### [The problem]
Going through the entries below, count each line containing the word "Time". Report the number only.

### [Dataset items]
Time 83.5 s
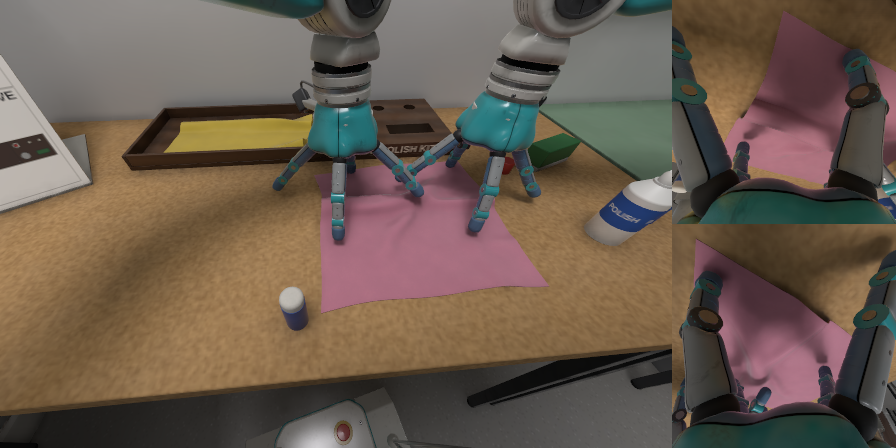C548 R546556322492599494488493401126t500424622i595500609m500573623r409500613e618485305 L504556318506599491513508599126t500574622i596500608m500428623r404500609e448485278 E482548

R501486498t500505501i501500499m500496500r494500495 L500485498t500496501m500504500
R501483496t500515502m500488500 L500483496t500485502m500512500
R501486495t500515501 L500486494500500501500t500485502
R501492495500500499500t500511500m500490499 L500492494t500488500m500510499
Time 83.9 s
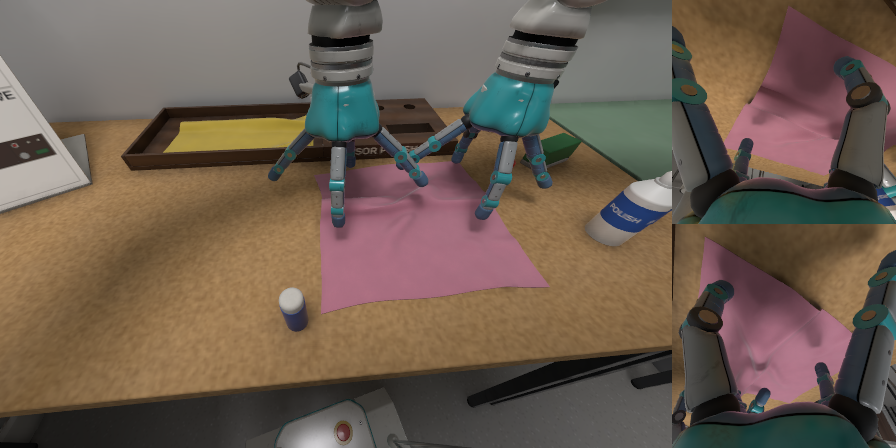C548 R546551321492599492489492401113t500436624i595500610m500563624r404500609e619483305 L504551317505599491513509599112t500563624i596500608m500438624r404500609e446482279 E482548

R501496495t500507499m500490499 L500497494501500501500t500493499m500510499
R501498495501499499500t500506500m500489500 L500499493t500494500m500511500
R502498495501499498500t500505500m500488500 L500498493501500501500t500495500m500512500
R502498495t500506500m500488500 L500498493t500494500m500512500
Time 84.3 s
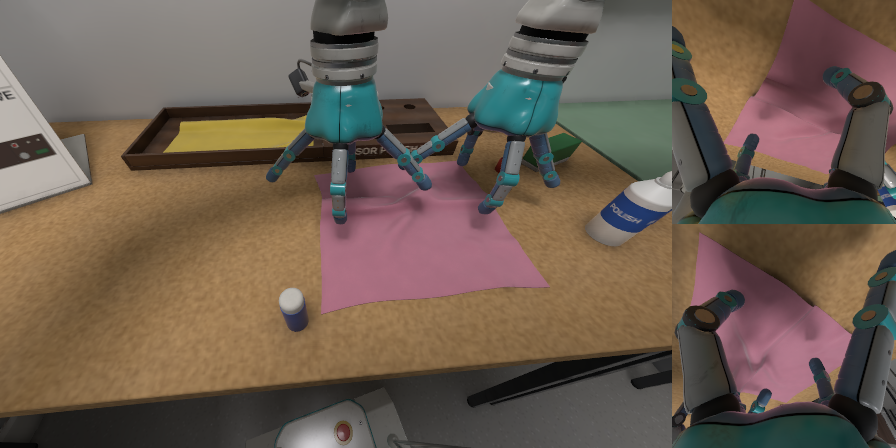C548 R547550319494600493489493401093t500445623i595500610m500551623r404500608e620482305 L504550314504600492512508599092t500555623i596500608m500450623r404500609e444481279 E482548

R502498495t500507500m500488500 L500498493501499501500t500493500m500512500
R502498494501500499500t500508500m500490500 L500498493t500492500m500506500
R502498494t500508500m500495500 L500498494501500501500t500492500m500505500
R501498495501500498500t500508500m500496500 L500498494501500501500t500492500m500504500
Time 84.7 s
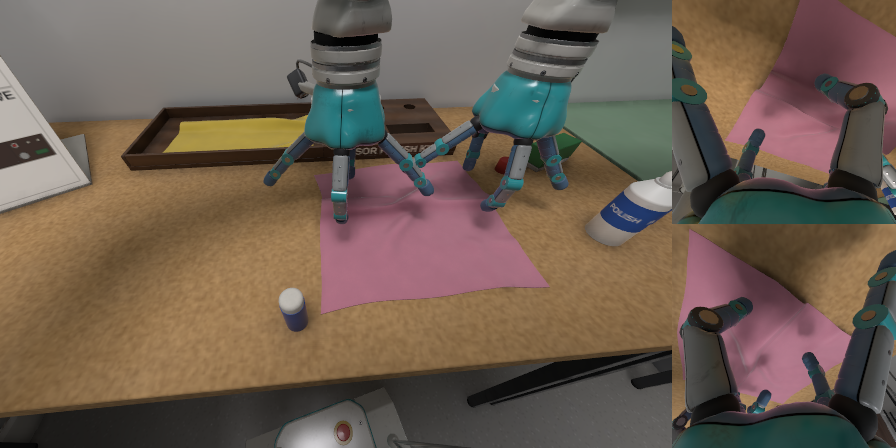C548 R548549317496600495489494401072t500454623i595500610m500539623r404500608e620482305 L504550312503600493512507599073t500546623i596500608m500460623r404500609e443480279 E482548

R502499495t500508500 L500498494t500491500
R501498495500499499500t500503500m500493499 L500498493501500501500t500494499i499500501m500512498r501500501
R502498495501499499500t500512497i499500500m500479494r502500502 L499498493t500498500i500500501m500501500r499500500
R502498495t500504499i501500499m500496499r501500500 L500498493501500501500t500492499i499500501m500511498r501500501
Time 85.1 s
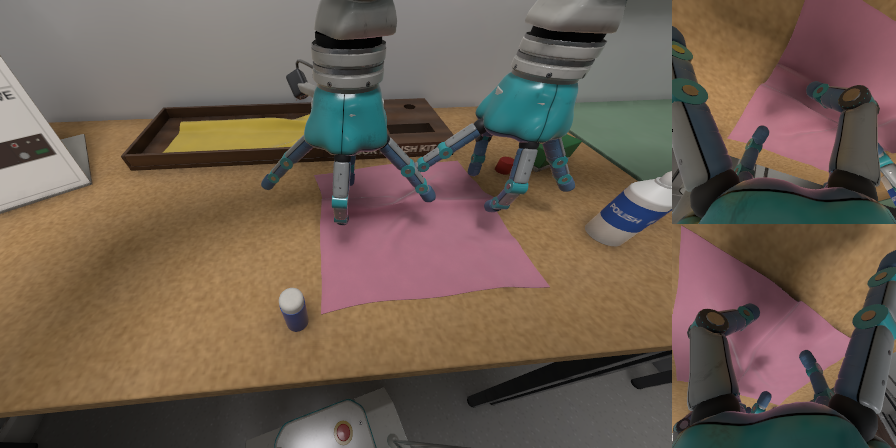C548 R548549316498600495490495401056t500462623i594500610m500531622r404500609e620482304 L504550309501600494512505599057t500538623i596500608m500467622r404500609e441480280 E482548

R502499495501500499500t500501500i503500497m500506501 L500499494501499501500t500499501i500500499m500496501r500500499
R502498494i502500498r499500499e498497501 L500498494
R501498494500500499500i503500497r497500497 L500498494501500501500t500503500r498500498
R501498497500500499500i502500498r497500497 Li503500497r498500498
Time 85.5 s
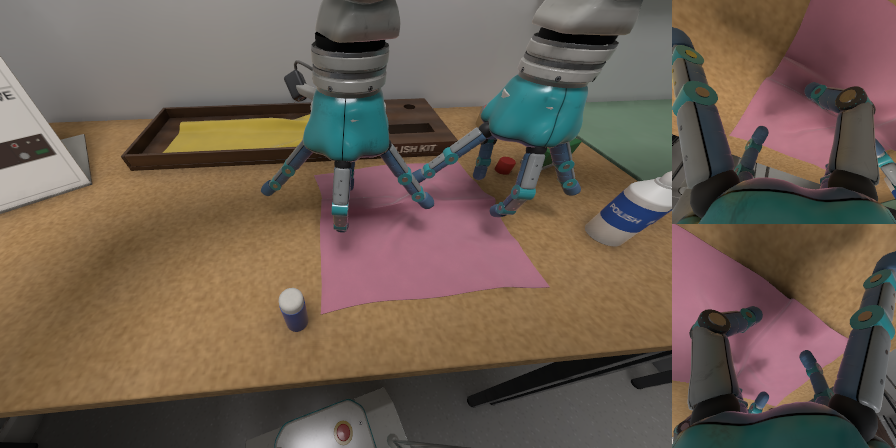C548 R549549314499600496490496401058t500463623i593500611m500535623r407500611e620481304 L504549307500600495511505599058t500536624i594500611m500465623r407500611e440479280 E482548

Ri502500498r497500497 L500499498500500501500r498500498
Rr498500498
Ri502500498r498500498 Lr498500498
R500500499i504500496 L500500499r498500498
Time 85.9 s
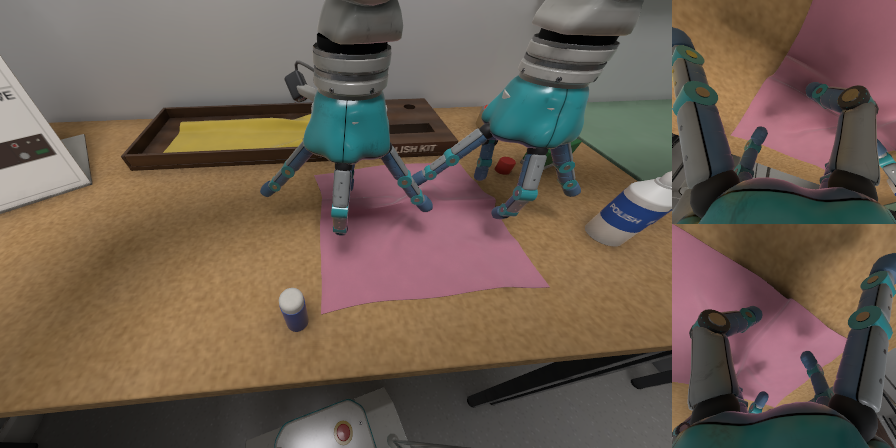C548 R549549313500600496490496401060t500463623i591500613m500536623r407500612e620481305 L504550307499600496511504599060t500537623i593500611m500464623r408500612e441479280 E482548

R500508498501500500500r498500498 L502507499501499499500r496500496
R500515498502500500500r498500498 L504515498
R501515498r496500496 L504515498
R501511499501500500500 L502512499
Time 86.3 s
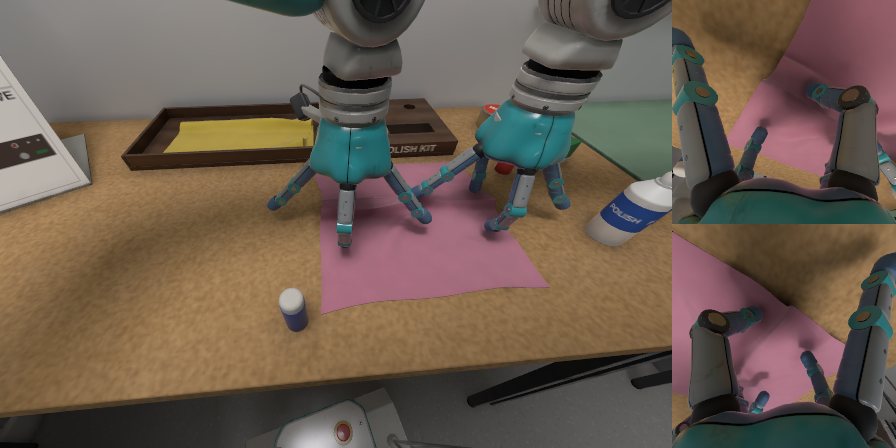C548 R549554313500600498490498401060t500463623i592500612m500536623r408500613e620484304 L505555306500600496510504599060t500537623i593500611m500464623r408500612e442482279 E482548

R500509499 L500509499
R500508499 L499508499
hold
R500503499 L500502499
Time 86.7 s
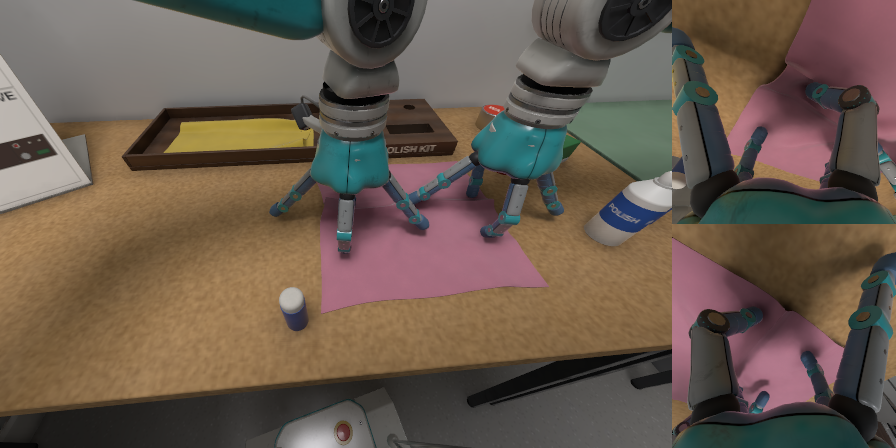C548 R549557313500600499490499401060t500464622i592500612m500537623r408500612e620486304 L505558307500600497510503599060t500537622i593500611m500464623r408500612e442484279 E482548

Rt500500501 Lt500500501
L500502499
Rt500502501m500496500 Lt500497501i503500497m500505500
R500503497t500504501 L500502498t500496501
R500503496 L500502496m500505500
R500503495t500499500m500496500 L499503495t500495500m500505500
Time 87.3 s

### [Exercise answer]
10